Выбрать главу

И сам он не был столь наивен, чтобы не понять: эта книга при советской власти не может быть напечатана. Ивинская свидетельствует:

«Однажды <…> он сказал мне:

— Ты мне верь, ни за что они роман этот не напечатают. Не верю я, чтобы они его напечатали! Я пришёл к убеждению, что надо давать его читать на все стороны, вот кто ни попросит — всем надо давать, пускай читают, потому что не верю я, что он появится когда-нибудь в печати.

Пока книга писалась — Боря не думал ни о чём, кроме высшей художественной правды романа и необходимости быть предельно честным с самим собой. Но когда он перечитал два красиво переплетённых коричневых тома, он вдруг обнаружил, что «революция там изображена вовсе не как торт с кремом, а именно так до сих пор было принято её изображать». Поэтому <…> надежды увидеть роман напечатанным у Б.Л. не было»74.

В середине 50-х годов роман «Доктор Живаго» не мог расцениваться иначе чем идеологическая диверсия. Хотя по высшей литературной мерке он был лишь повторением давно пройденного.

Главный вывод, к которому автор подводит читателя — через хаотическое нагромождение идей (но и в хаосе том — свой расчёт): революция есть смерть.

Судьба Павла Антипова-Стрельникова вплетается в обоснование такого вывода. Стрельников проделал типичный путь человека, идеальные стремления которого, при неумении должным образом мыслить, неизбежно привели своего обладателя к революции. Как и положено, Павел узрел расхождение своих идеалов с реальной жизнью, обвинил во всём «миропорядок» и вознамерился изменить его революционным переворотом. Схема. Банальность этой схемы не помешала принять её сотням и тысячам людей. Стрельников лишь один из многих. Автор верно усматривает в судьбе этого человека действие внутренней помрачённости вкупе с внешними бесовскими силами.

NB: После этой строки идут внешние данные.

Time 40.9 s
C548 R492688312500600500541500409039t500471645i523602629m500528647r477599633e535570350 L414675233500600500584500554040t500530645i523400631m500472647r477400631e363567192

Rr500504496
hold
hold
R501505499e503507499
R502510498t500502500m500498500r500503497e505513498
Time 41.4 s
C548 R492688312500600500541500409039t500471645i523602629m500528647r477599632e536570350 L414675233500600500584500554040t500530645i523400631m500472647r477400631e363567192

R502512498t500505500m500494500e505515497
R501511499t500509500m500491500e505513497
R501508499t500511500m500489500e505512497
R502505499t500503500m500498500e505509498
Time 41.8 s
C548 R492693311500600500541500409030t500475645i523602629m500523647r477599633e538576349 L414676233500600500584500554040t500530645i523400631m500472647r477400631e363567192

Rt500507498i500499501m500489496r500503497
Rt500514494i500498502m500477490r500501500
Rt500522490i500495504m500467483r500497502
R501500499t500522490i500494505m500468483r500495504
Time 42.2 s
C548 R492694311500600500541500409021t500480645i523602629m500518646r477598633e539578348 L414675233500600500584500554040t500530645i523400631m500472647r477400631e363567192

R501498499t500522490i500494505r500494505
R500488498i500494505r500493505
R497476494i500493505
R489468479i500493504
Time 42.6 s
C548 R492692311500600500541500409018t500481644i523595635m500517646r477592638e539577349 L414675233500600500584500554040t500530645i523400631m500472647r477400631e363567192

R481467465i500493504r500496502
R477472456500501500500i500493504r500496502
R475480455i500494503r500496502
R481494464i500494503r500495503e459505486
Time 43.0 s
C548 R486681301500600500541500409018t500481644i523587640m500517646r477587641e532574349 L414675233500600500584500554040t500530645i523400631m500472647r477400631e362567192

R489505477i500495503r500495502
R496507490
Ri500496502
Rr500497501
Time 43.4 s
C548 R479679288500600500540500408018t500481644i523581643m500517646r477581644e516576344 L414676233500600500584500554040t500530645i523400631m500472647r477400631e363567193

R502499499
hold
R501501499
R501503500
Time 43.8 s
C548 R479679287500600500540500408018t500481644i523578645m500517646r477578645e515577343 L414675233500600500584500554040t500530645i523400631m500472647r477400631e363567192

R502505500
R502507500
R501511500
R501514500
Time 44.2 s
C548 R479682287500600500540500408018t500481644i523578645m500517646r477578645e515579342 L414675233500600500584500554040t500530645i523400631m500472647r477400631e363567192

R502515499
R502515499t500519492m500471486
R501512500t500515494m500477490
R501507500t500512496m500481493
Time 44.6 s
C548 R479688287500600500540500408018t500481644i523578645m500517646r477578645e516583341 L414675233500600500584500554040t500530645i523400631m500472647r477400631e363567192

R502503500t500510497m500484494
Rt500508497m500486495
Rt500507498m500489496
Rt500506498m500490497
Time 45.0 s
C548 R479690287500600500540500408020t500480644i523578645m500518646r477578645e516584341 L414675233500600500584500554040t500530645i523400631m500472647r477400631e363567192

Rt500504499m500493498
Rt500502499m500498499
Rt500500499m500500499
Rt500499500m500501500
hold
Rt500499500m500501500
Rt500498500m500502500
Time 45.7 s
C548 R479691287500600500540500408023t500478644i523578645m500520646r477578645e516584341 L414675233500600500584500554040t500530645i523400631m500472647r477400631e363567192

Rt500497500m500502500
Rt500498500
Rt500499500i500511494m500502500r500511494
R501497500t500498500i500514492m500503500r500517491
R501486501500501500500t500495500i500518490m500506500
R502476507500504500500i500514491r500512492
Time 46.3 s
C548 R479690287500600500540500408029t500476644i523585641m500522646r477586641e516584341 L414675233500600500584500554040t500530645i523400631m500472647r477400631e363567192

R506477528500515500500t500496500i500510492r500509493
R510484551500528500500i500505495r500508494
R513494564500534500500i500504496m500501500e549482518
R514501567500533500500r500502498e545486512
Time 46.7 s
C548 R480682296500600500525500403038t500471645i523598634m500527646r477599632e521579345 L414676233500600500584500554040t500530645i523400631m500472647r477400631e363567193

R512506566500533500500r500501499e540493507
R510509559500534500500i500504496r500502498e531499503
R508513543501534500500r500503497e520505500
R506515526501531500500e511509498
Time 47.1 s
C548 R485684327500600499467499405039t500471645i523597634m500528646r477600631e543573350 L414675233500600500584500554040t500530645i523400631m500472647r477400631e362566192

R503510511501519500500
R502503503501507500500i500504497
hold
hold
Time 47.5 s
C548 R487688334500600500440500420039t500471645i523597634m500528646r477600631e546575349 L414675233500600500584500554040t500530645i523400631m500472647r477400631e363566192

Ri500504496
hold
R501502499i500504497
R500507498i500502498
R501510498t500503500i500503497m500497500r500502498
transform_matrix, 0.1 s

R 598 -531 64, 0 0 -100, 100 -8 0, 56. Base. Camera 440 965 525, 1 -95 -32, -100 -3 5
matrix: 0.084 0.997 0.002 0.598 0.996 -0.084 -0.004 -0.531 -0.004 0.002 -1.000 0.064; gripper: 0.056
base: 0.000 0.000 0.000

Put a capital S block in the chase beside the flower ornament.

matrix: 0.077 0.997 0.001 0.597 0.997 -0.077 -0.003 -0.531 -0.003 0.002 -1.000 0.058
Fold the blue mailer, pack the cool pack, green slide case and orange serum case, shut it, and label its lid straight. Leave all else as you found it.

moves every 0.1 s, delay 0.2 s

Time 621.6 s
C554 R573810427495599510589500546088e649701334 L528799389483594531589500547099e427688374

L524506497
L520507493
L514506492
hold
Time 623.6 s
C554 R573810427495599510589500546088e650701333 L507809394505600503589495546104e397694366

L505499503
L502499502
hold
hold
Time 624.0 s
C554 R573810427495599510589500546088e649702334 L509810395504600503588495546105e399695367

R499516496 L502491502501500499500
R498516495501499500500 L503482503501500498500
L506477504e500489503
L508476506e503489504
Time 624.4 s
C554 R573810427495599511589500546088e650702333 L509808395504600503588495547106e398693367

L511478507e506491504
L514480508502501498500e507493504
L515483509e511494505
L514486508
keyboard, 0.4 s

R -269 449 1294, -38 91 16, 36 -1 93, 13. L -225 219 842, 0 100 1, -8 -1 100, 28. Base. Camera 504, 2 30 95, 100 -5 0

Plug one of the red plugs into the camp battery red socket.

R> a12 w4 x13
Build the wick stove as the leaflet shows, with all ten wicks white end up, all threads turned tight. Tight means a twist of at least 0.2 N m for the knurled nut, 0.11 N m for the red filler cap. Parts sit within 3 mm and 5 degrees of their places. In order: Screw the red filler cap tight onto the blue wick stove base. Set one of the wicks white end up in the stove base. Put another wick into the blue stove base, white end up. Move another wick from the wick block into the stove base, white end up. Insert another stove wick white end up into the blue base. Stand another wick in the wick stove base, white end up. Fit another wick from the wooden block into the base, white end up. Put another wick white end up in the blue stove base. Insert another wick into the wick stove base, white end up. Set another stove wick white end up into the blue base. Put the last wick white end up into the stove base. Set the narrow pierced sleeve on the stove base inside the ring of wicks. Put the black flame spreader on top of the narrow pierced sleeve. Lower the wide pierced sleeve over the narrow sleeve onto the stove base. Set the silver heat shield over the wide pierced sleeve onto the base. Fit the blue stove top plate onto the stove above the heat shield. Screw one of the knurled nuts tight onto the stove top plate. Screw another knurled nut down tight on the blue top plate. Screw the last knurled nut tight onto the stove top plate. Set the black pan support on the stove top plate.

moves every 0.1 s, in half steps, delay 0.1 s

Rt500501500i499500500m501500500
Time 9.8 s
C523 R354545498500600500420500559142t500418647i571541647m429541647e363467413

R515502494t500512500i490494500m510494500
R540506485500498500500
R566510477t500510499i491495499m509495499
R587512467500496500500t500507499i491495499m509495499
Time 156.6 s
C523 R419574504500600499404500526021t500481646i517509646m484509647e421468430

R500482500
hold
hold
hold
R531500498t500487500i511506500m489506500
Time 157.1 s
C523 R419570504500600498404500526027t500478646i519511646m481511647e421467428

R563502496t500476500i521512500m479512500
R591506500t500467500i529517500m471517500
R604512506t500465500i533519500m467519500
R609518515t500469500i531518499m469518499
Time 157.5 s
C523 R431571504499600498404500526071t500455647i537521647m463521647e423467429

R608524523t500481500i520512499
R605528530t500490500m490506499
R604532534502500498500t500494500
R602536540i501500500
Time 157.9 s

О внутреннем соблазне говорит Лара, хорошо узнавшая своего мужа:

«С каким-то юношеским, ложно направленным самолюбием он разобиделся на что-то такое в жизни, на что не обижаются. Он стал дуться на ход событий, на историю. Пошли его размолвки с ней. Он ведь и по сей день сводит с ней счёты. Отсюда его вызывающие сумасбродства. Он идёт к верной гибели из-за этой глупой амбиции» (3,399).

Можно сказать иначе: ущемлённая гордыня становится причиною всех само-губительных действий человека. Тут азы святоотеческой мудрости.

Это приводит к подпаданию под власть мертвящей революционной идеи и её носителей:

«Точно что-то отвлечённое вошло в этот облик и обесцветило его. Живое человеческое лицо стало олицетворением, принципом, изображением идеи. У меня сердце сжалось при этом наблюдении. Я поняла, что это следствие тех сил, в руки которых он себя отдал, сил возвышенных, но мертвящих и безжалостных, которые и его когда-нибудь не пощадят. Мне показалось, что он отмеченный и что это перст обречения» (3,396).

Лара, говорящая это, верно отмечает не что иное, как маску, в которую обратилось прежде живое лицо человека. В «Бесах» Достоевский точно так же обозначил омертвение души Ставрогина: его лицо стало маской (об этом писал о. Павел Флоренский).

До конца жизни Стрельников остаётся верен идее, воплощением которой является для него Ленин, о чём он говорит Живаго накануне своего самоубийства:

«— Так вот, видите ли, весь этот девятнадцатый век со всеми его революциями в Париже, несколько поколений русской эмиграции, начиная с Герцена, все задуманные цареубийства, неисполненные и приведённые в исполнение, всё рабочее движение мира, весь марксизм в парламентах и университетах Европы, всю новую систему идей, новизну и быстроту умозаключений, насмешливость, всю во имя жалости выработанную вспомогательную безжалостность, всё это впитал в себя и обобщённо выразил собою Ленин, чтобы олицетворённым возмездием за всё содеянное обрушиться на старое. Рядом с ним поднялся неизгладимо огромный образ России, на глазах всего мира вдруг запылавший свечой искупления за всё бездолье и невзгоды человечества» (3,456).

Из текста романа не ясно, как сам автор относился ко всей этой романтической ахинее, но соединение образа беса-Ленина с истязаемой им Россией — эта страшная ложь никак не опровергнута образной системою романа. Герой может говорить всё, что ему вздумается, но автор обязан определить своё отношение к тому. Иначе ложь входит в сознание читателя под видом истины. Разумеется, высказать истинную характеристику Ленину — было немыслимо в те годы. Значит, и вообще не нужно было касаться этого имени. Или Пастернак сам разделял всеобщее помрачение?